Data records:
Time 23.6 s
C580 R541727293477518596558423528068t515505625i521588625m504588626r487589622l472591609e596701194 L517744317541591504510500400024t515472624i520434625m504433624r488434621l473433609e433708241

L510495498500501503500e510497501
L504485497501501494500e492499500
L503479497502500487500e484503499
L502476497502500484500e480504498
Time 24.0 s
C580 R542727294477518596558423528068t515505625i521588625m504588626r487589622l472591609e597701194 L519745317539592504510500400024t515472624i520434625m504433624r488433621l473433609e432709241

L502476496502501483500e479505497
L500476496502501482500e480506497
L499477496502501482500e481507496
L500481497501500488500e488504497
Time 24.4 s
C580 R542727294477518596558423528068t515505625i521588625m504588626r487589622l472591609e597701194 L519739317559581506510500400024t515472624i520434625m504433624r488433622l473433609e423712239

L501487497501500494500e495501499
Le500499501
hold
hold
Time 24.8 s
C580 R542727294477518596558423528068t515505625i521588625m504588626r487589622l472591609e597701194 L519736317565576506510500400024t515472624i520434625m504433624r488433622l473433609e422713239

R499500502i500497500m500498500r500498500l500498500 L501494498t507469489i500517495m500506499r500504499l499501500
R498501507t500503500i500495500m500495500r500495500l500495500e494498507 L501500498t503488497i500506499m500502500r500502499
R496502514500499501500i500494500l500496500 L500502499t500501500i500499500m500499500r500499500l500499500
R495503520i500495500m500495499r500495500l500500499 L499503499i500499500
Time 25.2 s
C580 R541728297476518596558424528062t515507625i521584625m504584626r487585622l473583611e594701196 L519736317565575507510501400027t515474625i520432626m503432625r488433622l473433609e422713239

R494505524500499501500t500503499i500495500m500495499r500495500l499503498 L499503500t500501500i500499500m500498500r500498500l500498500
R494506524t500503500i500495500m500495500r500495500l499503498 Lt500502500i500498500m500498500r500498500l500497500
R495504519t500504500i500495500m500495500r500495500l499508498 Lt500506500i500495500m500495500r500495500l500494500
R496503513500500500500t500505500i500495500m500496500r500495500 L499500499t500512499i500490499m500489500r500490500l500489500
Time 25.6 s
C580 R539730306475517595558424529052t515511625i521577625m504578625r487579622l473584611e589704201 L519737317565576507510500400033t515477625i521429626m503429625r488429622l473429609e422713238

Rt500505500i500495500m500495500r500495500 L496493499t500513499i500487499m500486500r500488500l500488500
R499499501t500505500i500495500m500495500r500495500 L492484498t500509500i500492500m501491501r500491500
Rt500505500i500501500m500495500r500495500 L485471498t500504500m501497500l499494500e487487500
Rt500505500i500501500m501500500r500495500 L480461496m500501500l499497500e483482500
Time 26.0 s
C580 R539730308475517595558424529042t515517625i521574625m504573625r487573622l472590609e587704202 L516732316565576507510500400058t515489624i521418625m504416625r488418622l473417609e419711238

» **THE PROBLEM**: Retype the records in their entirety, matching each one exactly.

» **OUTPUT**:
Time 23.6 s
C580 R541727293477518596558423528068t515505625i521588625m504588626r487589622l472591609e596701194 L517744317541591504510500400024t515472624i520434625m504433624r488434621l473433609e433708241

L510495498500501503500e510497501
L504485497501501494500e492499500
L503479497502500487500e484503499
L502476497502500484500e480504498
Time 24.0 s
C580 R542727294477518596558423528068t515505625i521588625m504588626r487589622l472591609e597701194 L519745317539592504510500400024t515472624i520434625m504433624r488433621l473433609e432709241

L502476496502501483500e479505497
L500476496502501482500e480506497
L499477496502501482500e481507496
L500481497501500488500e488504497
Time 24.4 s
C580 R542727294477518596558423528068t515505625i521588625m504588626r487589622l472591609e597701194 L519739317559581506510500400024t515472624i520434625m504433624r488433622l473433609e423712239

L501487497501500494500e495501499
Le500499501
hold
hold
Time 24.8 s
C580 R542727294477518596558423528068t515505625i521588625m504588626r487589622l472591609e597701194 L519736317565576506510500400024t515472624i520434625m504433624r488433622l473433609e422713239

R499500502i500497500m500498500r500498500l500498500 L501494498t507469489i500517495m500506499r500504499l499501500
R498501507t500503500i500495500m500495500r500495500l500495500e494498507 L501500498t503488497i500506499m500502500r500502499
R496502514500499501500i500494500l500496500 L500502499t500501500i500499500m500499500r500499500l500499500
R495503520i500495500m500495499r500495500l500500499 L499503499i500499500
Time 25.2 s
C580 R541728297476518596558424528062t515507625i521584625m504584626r487585622l473583611e594701196 L519736317565575507510501400027t515474625i520432626m503432625r488433622l473433609e422713239

R494505524500499501500t500503499i500495500m500495499r500495500l499503498 L499503500t500501500i500499500m500498500r500498500l500498500
R494506524t500503500i500495500m500495500r500495500l499503498 Lt500502500i500498500m500498500r500498500l500497500
R495504519t500504500i500495500m500495500r500495500l499508498 Lt500506500i500495500m500495500r500495500l500494500
R496503513500500500500t500505500i500495500m500496500r500495500 L499500499t500512499i500490499m500489500r500490500l500489500
Time 25.6 s
C580 R539730306475517595558424529052t515511625i521577625m504578625r487579622l473584611e589704201 L519737317565576507510500400033t515477625i521429626m503429625r488429622l473429609e422713238

Rt500505500i500495500m500495500r500495500 L496493499t500513499i500487499m500486500r500488500l500488500
R499499501t500505500i500495500m500495500r500495500 L492484498t500509500i500492500m501491501r500491500
Rt500505500i500501500m500495500r500495500 L485471498t500504500m501497500l499494500e487487500
Rt500505500i500501500m501500500r500495500 L480461496m500501500l499497500e483482500
Time 26.0 s
C580 R539730308475517595558424529042t515517625i521574625m504573625r487573622l472590609e587704202 L516732316565576507510500400058t515489624i521418625m504416625r488418622l473417609e419711238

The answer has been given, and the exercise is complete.